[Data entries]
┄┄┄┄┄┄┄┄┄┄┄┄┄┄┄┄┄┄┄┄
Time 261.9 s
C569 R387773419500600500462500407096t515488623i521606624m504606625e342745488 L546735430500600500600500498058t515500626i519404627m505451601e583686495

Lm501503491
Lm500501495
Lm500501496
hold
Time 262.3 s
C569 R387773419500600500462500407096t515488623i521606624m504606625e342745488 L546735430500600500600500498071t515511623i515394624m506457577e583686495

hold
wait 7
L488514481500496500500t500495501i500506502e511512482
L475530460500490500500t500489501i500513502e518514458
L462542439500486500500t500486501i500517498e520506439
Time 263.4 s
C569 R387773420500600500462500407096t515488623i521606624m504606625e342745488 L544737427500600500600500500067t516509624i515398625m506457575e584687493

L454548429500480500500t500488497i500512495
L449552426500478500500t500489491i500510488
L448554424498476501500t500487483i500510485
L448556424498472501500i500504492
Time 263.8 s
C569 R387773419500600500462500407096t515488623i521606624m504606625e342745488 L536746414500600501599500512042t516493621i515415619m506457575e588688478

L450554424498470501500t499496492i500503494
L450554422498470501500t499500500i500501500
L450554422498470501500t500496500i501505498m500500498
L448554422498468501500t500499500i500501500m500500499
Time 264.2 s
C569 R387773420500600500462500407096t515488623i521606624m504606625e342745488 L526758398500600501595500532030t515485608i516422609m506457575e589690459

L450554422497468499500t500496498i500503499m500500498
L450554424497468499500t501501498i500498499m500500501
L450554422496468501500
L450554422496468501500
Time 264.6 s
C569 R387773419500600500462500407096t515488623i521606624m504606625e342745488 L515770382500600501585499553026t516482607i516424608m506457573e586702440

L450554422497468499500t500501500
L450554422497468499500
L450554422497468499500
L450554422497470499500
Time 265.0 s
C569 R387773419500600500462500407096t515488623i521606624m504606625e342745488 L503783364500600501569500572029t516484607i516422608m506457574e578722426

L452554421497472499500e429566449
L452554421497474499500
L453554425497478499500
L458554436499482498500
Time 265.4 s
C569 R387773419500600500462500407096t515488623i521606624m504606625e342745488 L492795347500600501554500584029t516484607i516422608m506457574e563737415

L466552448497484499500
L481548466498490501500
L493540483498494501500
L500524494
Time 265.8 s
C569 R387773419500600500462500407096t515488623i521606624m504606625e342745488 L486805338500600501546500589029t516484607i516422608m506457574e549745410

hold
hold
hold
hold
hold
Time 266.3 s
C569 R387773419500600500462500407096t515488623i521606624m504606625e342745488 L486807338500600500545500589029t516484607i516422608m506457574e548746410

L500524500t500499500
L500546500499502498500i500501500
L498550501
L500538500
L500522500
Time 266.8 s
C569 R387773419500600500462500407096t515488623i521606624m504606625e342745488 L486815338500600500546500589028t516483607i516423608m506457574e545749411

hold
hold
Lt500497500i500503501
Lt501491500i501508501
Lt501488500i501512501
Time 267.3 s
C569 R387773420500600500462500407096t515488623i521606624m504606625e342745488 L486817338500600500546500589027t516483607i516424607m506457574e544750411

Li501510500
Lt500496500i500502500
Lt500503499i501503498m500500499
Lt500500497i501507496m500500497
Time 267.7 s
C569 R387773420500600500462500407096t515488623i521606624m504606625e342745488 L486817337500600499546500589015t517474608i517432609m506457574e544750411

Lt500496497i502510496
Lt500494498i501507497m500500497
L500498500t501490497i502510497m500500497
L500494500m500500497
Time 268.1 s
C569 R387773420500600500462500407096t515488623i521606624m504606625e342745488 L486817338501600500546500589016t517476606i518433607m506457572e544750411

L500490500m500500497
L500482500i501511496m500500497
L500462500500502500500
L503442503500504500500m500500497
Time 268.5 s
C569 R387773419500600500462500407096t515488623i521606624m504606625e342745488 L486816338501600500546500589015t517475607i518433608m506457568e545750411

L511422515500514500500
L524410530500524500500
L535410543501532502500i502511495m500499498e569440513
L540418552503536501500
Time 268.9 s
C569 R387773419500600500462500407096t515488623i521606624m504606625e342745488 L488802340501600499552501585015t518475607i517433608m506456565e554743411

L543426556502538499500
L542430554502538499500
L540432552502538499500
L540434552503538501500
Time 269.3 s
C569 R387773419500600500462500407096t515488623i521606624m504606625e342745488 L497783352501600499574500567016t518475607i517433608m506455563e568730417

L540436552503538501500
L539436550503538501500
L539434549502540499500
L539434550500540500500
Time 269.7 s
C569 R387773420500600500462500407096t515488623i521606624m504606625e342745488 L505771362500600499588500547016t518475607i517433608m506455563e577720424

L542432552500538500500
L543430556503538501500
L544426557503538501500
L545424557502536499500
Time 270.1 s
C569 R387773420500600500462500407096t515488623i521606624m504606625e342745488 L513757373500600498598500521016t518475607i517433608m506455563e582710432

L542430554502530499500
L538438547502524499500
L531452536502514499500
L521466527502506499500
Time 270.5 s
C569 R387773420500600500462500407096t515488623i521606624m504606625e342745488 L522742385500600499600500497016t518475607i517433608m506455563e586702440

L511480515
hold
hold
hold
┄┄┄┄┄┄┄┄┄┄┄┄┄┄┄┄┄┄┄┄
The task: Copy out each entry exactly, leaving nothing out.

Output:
Time 261.9 s
C569 R387773419500600500462500407096t515488623i521606624m504606625e342745488 L546735430500600500600500498058t515500626i519404627m505451601e583686495

Lm501503491
Lm500501495
Lm500501496
hold
Time 262.3 s
C569 R387773419500600500462500407096t515488623i521606624m504606625e342745488 L546735430500600500600500498071t515511623i515394624m506457577e583686495

hold
wait 7
L488514481500496500500t500495501i500506502e511512482
L475530460500490500500t500489501i500513502e518514458
L462542439500486500500t500486501i500517498e520506439
Time 263.4 s
C569 R387773420500600500462500407096t515488623i521606624m504606625e342745488 L544737427500600500600500500067t516509624i515398625m506457575e584687493

L454548429500480500500t500488497i500512495
L449552426500478500500t500489491i500510488
L448554424498476501500t500487483i500510485
L448556424498472501500i500504492
Time 263.8 s
C569 R387773419500600500462500407096t515488623i521606624m504606625e342745488 L536746414500600501599500512042t516493621i515415619m506457575e588688478

L450554424498470501500t499496492i500503494
L450554422498470501500t499500500i500501500
L450554422498470501500t500496500i501505498m500500498
L448554422498468501500t500499500i500501500m500500499
Time 264.2 s
C569 R387773420500600500462500407096t515488623i521606624m504606625e342745488 L526758398500600501595500532030t515485608i516422609m506457575e589690459

L450554422497468499500t500496498i500503499m500500498
L450554424497468499500t501501498i500498499m500500501
L450554422496468501500
L450554422496468501500
Time 264.6 s
C569 R387773419500600500462500407096t515488623i521606624m504606625e342745488 L515770382500600501585499553026t516482607i516424608m506457573e586702440

L450554422497468499500t500501500
L450554422497468499500
L450554422497468499500
L450554422497470499500
Time 265.0 s
C569 R387773419500600500462500407096t515488623i521606624m504606625e342745488 L503783364500600501569500572029t516484607i516422608m506457574e578722426

L452554421497472499500e429566449
L452554421497474499500
L453554425497478499500
L458554436499482498500
Time 265.4 s
C569 R387773419500600500462500407096t515488623i521606624m504606625e342745488 L492795347500600501554500584029t516484607i516422608m506457574e563737415

L466552448497484499500
L481548466498490501500
L493540483498494501500
L500524494
Time 265.8 s
C569 R387773419500600500462500407096t515488623i521606624m504606625e342745488 L486805338500600501546500589029t516484607i516422608m506457574e549745410

hold
hold
hold
hold
hold
Time 266.3 s
C569 R387773419500600500462500407096t515488623i521606624m504606625e342745488 L486807338500600500545500589029t516484607i516422608m506457574e548746410

L500524500t500499500
L500546500499502498500i500501500
L498550501
L500538500
L500522500
Time 266.8 s
C569 R387773419500600500462500407096t515488623i521606624m504606625e342745488 L486815338500600500546500589028t516483607i516423608m506457574e545749411

hold
hold
Lt500497500i500503501
Lt501491500i501508501
Lt501488500i501512501
Time 267.3 s
C569 R387773420500600500462500407096t515488623i521606624m504606625e342745488 L486817338500600500546500589027t516483607i516424607m506457574e544750411

Li501510500
Lt500496500i500502500
Lt500503499i501503498m500500499
Lt500500497i501507496m500500497
Time 267.7 s
C569 R387773420500600500462500407096t515488623i521606624m504606625e342745488 L486817337500600499546500589015t517474608i517432609m506457574e544750411

Lt500496497i502510496
Lt500494498i501507497m500500497
L500498500t501490497i502510497m500500497
L500494500m500500497
Time 268.1 s
C569 R387773420500600500462500407096t515488623i521606624m504606625e342745488 L486817338501600500546500589016t517476606i518433607m506457572e544750411

L500490500m500500497
L500482500i501511496m500500497
L500462500500502500500
L503442503500504500500m500500497
Time 268.5 s
C569 R387773419500600500462500407096t515488623i521606624m504606625e342745488 L486816338501600500546500589015t517475607i518433608m506457568e545750411

L511422515500514500500
L524410530500524500500
L535410543501532502500i502511495m500499498e569440513
L540418552503536501500
Time 268.9 s
C569 R387773419500600500462500407096t515488623i521606624m504606625e342745488 L488802340501600499552501585015t518475607i517433608m506456565e554743411

L543426556502538499500
L542430554502538499500
L540432552502538499500
L540434552503538501500
Time 269.3 s
C569 R387773419500600500462500407096t515488623i521606624m504606625e342745488 L497783352501600499574500567016t518475607i517433608m506455563e568730417

L540436552503538501500
L539436550503538501500
L539434549502540499500
L539434550500540500500
Time 269.7 s
C569 R387773420500600500462500407096t515488623i521606624m504606625e342745488 L505771362500600499588500547016t518475607i517433608m506455563e577720424

L542432552500538500500
L543430556503538501500
L544426557503538501500
L545424557502536499500
Time 270.1 s
C569 R387773420500600500462500407096t515488623i521606624m504606625e342745488 L513757373500600498598500521016t518475607i517433608m506455563e582710432

L542430554502530499500
L538438547502524499500
L531452536502514499500
L521466527502506499500
Time 270.5 s
C569 R387773420500600500462500407096t515488623i521606624m504606625e342745488 L522742385500600499600500497016t518475607i517433608m506455563e586702440

L511480515
hold
hold
hold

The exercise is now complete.